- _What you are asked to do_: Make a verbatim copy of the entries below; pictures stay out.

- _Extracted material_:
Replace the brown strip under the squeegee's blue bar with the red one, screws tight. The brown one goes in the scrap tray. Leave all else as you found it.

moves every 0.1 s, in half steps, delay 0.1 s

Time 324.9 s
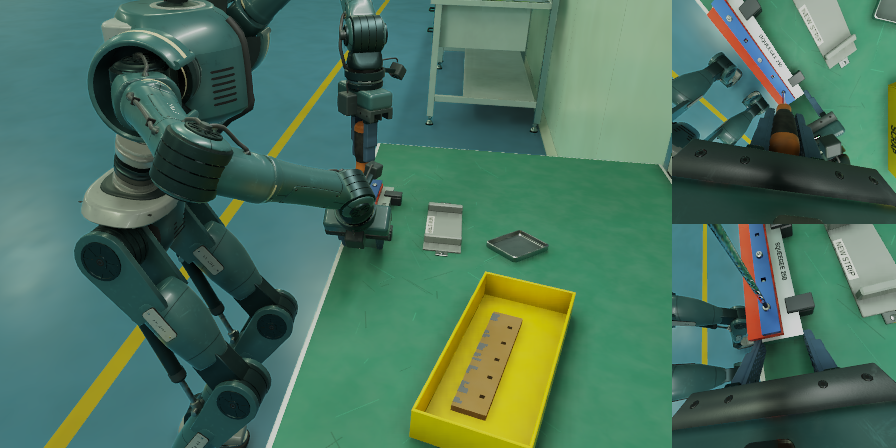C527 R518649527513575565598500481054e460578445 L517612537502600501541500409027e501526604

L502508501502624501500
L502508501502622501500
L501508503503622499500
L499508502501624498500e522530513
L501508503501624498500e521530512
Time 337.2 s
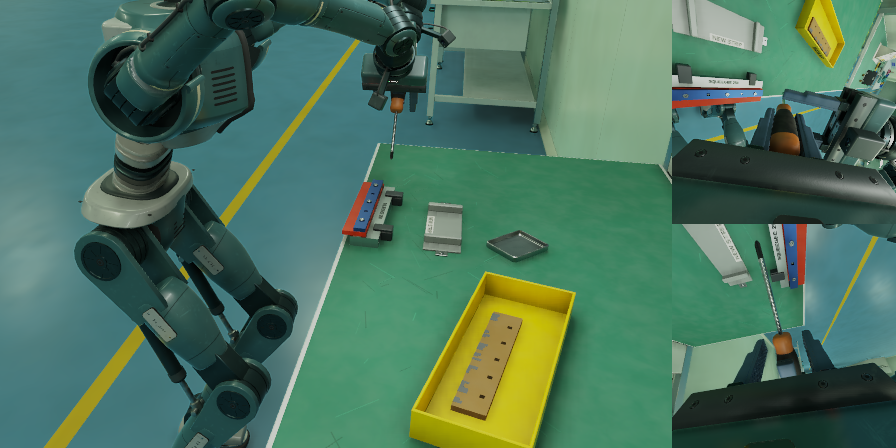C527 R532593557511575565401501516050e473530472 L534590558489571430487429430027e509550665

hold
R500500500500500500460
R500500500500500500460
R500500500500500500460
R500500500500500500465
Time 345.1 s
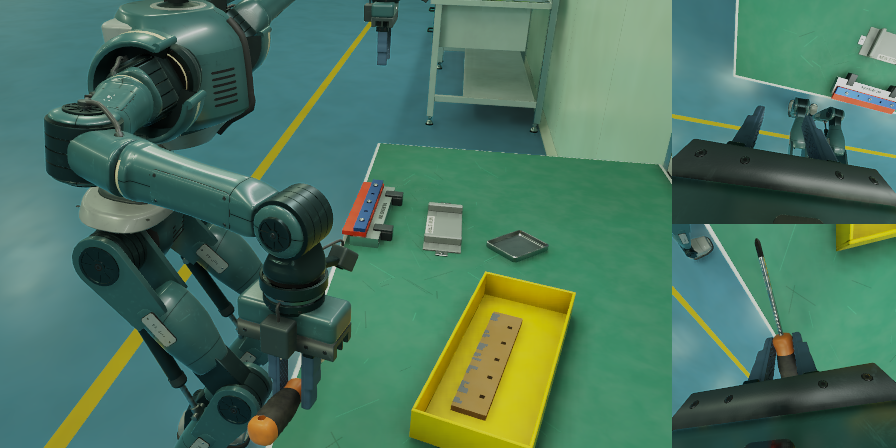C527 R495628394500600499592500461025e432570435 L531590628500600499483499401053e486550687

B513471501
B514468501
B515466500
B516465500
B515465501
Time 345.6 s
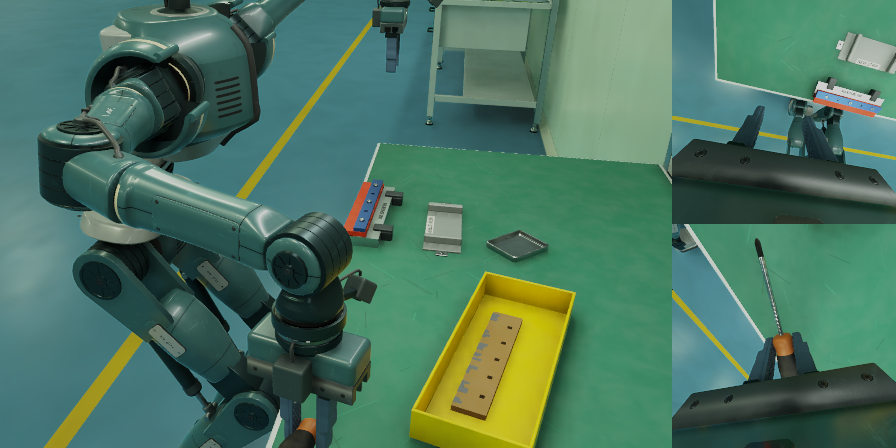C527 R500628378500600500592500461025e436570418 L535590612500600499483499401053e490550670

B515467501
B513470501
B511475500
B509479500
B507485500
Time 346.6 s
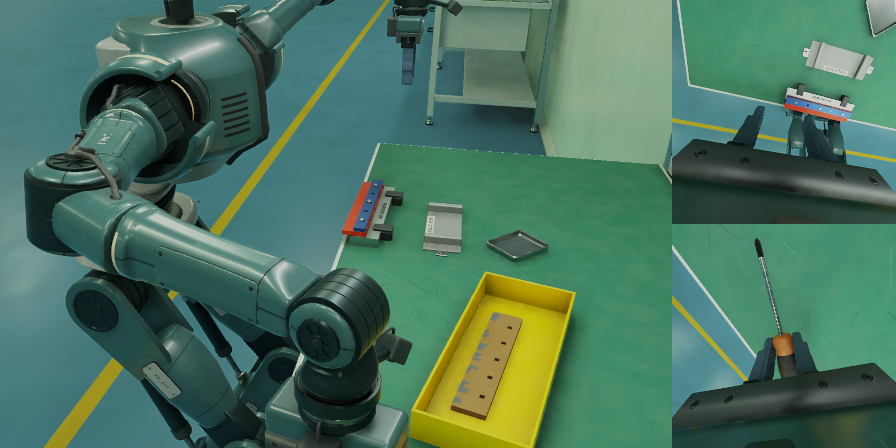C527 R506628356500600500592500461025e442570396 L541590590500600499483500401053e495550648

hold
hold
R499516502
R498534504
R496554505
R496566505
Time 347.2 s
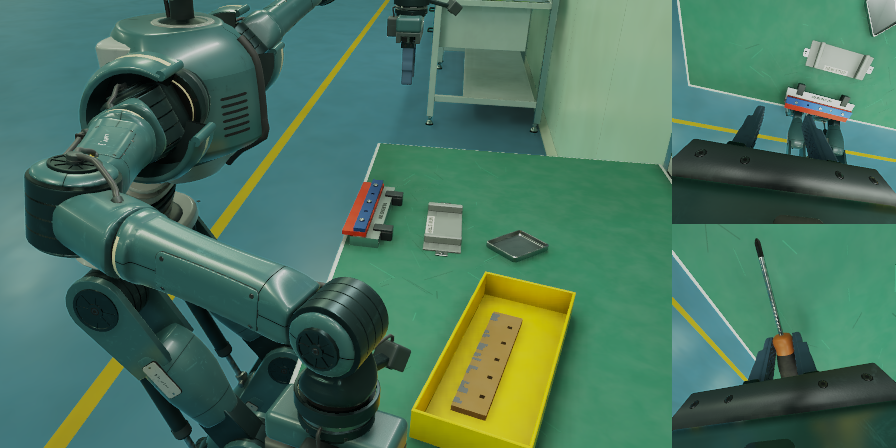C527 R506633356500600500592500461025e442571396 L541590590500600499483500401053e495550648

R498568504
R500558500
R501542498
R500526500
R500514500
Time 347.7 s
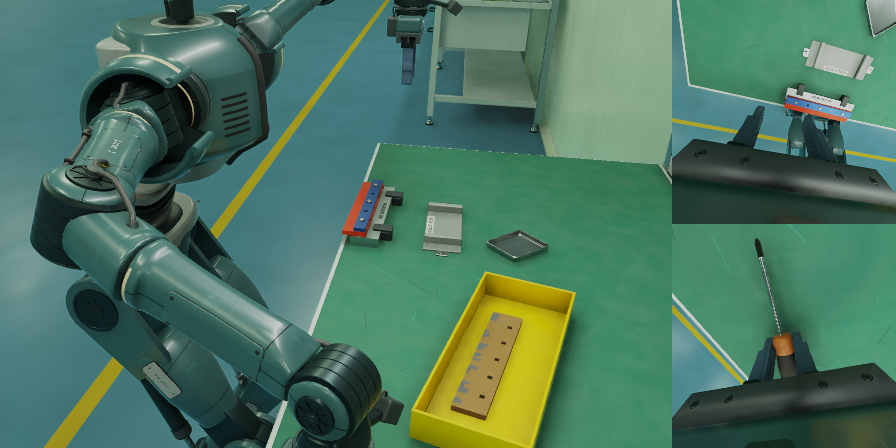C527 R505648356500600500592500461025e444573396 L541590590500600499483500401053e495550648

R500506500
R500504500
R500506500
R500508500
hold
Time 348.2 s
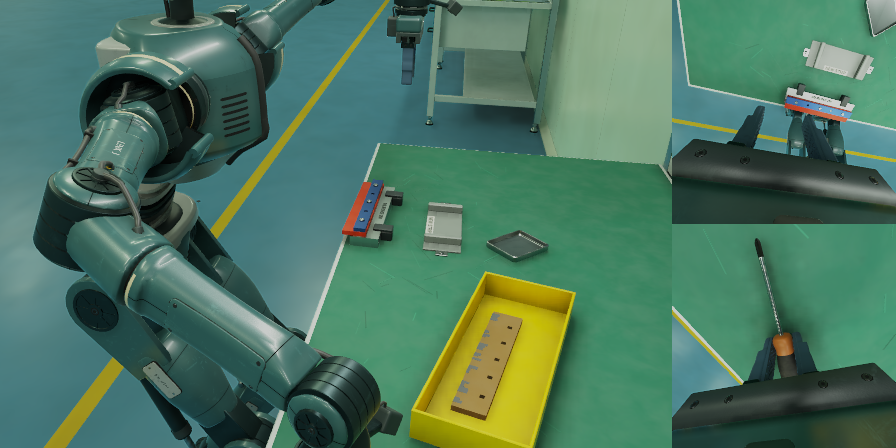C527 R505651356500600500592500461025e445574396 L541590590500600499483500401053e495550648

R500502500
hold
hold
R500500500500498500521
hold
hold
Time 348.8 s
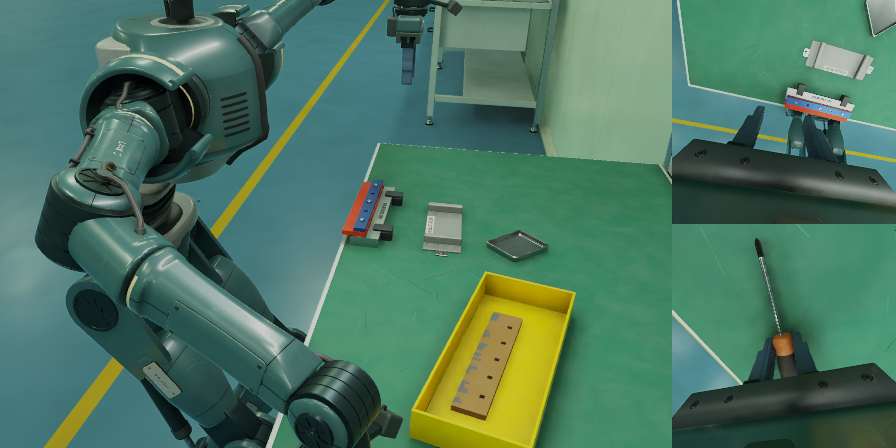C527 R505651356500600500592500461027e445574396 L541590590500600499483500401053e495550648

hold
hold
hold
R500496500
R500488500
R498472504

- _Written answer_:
Replace the brown strip under the squeegee's blue bar with the red one, screws tight. The brown one goes in the scrap tray. Leave all else as you found it.

moves every 0.1 s, in half steps, delay 0.1 s

Time 324.9 s
C527 R518649527513575565598500481054e460578445 L517612537502600501541500409027e501526604

L502508501502624501500
L502508501502622501500
L501508503503622499500
L499508502501624498500e522530513
L501508503501624498500e521530512
Time 337.2 s
C527 R532593557511575565401501516050e473530472 L534590558489571430487429430027e509550665

hold
R500500500500500500460
R500500500500500500460
R500500500500500500460
R500500500500500500465
Time 345.1 s
C527 R495628394500600499592500461025e432570435 L531590628500600499483499401053e486550687

B513471501
B514468501
B515466500
B516465500
B515465501
Time 345.6 s
C527 R500628378500600500592500461025e436570418 L535590612500600499483499401053e490550670

B515467501
B513470501
B511475500
B509479500
B507485500
Time 346.6 s
C527 R506628356500600500592500461025e442570396 L541590590500600499483500401053e495550648

hold
hold
R499516502
R498534504
R496554505
R496566505
Time 347.2 s
C527 R506633356500600500592500461025e442571396 L541590590500600499483500401053e495550648

R498568504
R500558500
R501542498
R500526500
R500514500
Time 347.7 s
C527 R505648356500600500592500461025e444573396 L541590590500600499483500401053e495550648

R500506500
R500504500
R500506500
R500508500
hold
Time 348.2 s
C527 R505651356500600500592500461025e445574396 L541590590500600499483500401053e495550648

R500502500
hold
hold
R500500500500498500521
hold
hold
Time 348.8 s
C527 R505651356500600500592500461027e445574396 L541590590500600499483500401053e495550648

hold
hold
hold
R500496500
R500488500
R498472504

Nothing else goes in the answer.